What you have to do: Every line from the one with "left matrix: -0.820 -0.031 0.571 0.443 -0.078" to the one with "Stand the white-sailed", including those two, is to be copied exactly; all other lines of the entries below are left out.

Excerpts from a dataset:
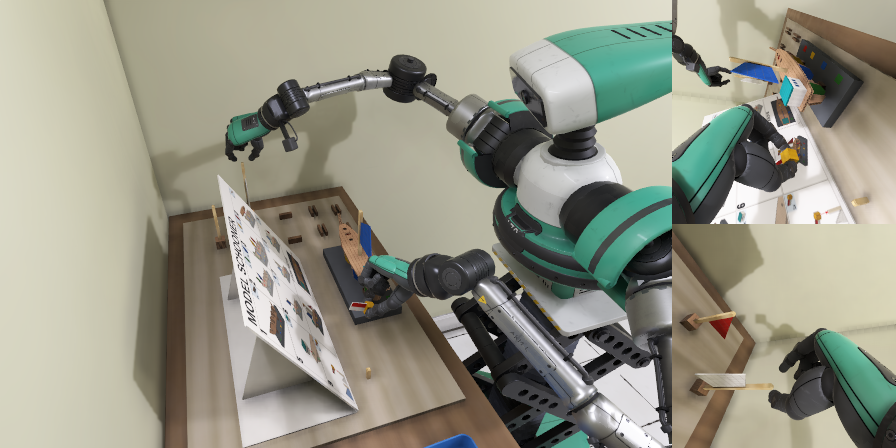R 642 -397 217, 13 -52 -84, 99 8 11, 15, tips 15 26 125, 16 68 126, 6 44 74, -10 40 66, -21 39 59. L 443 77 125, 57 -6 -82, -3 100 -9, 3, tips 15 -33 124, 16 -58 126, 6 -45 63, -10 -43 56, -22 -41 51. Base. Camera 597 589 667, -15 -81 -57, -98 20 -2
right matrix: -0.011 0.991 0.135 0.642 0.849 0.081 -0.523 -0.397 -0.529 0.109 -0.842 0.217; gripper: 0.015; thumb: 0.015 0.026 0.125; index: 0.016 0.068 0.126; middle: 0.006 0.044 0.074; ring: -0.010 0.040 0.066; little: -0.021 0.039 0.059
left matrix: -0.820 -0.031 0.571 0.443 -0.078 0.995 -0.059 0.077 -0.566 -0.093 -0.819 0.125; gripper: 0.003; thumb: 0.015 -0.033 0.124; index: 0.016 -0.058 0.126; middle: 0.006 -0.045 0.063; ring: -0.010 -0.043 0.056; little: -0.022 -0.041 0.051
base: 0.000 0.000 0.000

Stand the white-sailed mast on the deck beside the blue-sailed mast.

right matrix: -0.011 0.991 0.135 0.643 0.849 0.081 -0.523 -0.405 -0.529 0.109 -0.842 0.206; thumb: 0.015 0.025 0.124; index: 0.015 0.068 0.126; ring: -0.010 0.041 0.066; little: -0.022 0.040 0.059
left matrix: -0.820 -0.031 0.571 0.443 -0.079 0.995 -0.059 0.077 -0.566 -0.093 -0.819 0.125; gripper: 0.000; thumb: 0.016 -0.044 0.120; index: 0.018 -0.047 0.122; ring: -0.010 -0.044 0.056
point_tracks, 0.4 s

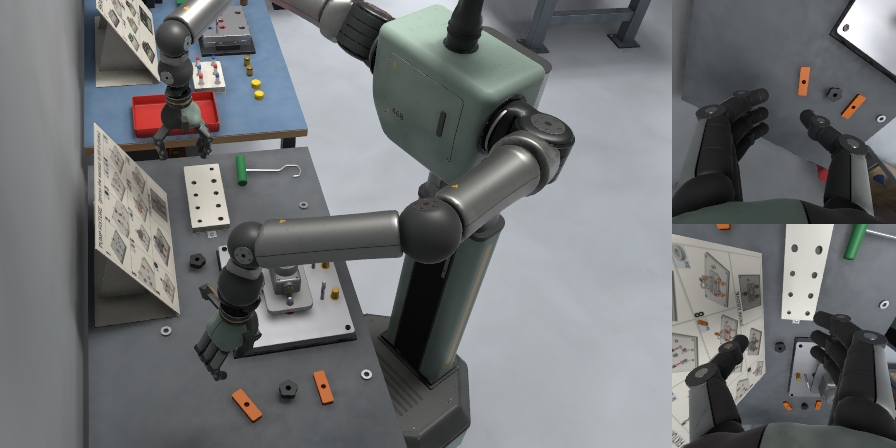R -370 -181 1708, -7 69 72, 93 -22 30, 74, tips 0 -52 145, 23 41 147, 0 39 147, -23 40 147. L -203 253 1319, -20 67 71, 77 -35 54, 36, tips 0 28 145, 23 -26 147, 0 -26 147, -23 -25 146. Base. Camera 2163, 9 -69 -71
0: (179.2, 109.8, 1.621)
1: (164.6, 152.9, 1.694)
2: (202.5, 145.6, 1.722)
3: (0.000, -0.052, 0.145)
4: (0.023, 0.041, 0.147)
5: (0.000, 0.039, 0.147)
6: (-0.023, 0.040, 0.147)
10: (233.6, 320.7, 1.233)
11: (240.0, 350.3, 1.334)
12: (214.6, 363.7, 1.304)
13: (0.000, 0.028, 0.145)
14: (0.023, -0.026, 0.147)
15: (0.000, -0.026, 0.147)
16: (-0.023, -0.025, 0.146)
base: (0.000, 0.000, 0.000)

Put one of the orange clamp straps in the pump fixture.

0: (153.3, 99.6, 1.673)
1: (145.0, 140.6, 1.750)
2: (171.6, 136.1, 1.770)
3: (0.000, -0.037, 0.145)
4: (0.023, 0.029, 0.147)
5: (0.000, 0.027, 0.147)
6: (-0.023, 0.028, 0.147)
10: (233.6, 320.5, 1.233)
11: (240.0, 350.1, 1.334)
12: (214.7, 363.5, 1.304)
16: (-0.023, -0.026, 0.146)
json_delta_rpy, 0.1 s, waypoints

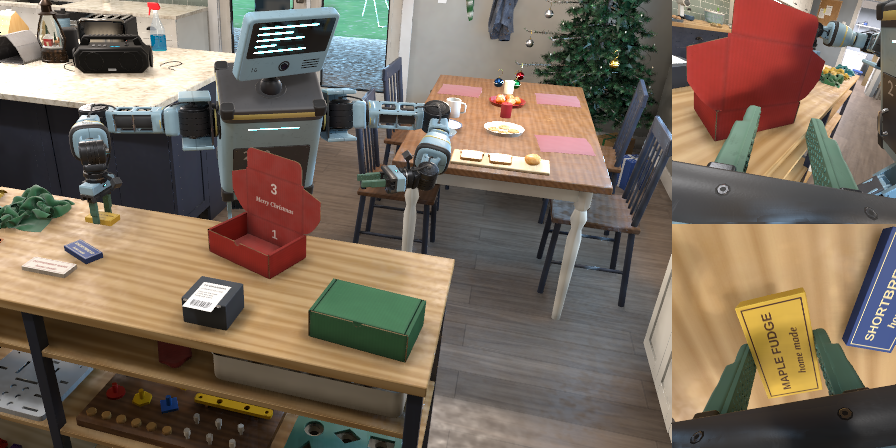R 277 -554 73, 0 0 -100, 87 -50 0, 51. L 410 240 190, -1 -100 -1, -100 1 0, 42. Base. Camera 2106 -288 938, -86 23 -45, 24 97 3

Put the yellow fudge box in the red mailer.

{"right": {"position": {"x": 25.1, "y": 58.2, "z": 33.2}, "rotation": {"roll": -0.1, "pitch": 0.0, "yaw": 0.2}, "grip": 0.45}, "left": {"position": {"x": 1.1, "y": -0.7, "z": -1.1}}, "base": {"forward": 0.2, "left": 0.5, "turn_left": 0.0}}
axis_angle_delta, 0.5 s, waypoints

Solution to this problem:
left matrix: -0.820 -0.031 0.571 0.443 -0.078 0.995 -0.059 0.077 -0.566 -0.093 -0.819 0.125; gripper: 0.003; thumb: 0.015 -0.033 0.124; index: 0.016 -0.058 0.126; middle: 0.006 -0.045 0.063; ring: -0.010 -0.043 0.056; little: -0.022 -0.041 0.051
base: 0.000 0.000 0.000

Stand the white-sailed mast on the deck beside the blue-sailed mast.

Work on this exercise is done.